После неспешного завтрака всегда наступает момент Teletravaille или просто удаленной работы. Термин коварный, сначала непонятный, теперь горячо любимый и обязательно, в большинстве своем - ленивый. Какой парижанин не мечтал неделю другую отлежаться дома и работать прямо из кровати? Не трястись по часу в метро на работу, а  сидя в пижаме - присутствовать на нудном совещании с сигаретой в зубах или пуще того - с бокалом бархатного пино нуара из Бургундии? Все в лучших традициях “получите, распишитесь”, лучше не скажешь. Только к 6 неделе парижского заключения, и пино нуар уже не так ласков, да и сигареты все выкурены, а работа как была - так и осталась, и даже лежа в кровати - все же не радует.

Не радует, еще и, что у парижанина отняли рестораны, бары, террасы брассери и бистро. Что теперь делать ему, кто годами ходил на обеды в брассери по соседству, а по вечерам менял локации на аперо с коллегами и многочисленными подружками - дефис - любовницами? Одно хорошо: теперь наш парижанин точно сможет избежать неприятной встречи жены и фаворитки в одном и тоже месте. Merci Dieu, не иначе.

Но вот досада: уже и любовница надежно запрятана под семью замками у себя дома, пусть и строчит смс, пока жена стругает артишоки на ужин, но теперь негде социализироваться и развлекать свою фантазию, упражняясь в истинно французском искусстве флирта. Все закрыто, перекрыто и перетянуто красно-белыми лентами: access interdit. Поэтому, нынче флиртовать парижанин учится в супермаркете, где-то между овощами и фруктами, не доходя слишком праздно-пахнущих сыров и агрессивно настроенных колбас, при этом не забегая вперед к упорным винам. Нейтральная территория выдержана, фамильярность не взращена - можно и в флирте поупражняться.

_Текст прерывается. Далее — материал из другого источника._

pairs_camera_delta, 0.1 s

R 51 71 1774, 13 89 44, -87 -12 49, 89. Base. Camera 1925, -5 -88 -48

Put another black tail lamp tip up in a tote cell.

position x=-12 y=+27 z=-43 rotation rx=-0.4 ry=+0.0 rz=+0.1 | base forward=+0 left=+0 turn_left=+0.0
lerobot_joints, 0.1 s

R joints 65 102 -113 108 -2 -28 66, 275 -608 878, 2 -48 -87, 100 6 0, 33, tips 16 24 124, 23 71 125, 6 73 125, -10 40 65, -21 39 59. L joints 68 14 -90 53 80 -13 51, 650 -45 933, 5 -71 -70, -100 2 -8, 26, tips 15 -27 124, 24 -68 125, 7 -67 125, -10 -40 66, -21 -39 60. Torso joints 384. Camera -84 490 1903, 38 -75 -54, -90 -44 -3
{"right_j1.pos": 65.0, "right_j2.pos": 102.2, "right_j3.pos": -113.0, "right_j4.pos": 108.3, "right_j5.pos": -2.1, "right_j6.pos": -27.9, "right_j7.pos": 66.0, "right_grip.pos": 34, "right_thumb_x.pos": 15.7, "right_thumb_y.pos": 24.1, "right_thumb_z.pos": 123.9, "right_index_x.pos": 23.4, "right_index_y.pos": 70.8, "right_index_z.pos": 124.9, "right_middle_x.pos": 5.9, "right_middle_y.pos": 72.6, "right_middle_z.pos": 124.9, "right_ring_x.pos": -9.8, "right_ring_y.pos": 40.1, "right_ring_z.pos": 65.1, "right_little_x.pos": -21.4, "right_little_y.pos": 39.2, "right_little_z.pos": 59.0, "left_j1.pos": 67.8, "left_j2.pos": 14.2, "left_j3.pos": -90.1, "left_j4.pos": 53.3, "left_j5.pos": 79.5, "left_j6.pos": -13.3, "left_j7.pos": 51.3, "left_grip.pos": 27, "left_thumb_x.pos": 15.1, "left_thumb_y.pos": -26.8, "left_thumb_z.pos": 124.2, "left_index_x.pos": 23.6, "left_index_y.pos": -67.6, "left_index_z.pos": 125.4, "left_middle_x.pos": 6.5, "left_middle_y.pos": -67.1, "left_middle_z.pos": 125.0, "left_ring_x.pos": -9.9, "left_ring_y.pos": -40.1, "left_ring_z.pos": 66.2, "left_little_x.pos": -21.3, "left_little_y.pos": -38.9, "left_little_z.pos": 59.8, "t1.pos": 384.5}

Не так уж и дурна жизнь парижская даже на карантине, скажите вы. А нет! Парижанин с вами не согласится, закатит глаза и упомянет, как осточертело ему, что его - как для американцев “нафталиновые, на ладан дышащие духом старины”, рынки под открытым небом - закрыты. Как праздно теперь сосед Пьер, из последних 90-летних сил ругается, что спаржа в супермаркете не та, а шеф-повар, живущий с ним по соседству, устал есть “стеклянные” томаты. Рынки, рынки… в этом вся проза жизни парижанина, отними ее - и слезы потекут по душе, как лужи по весеннему бульвару Осман. Но, c’est la vie, и ныне она немного более жестока.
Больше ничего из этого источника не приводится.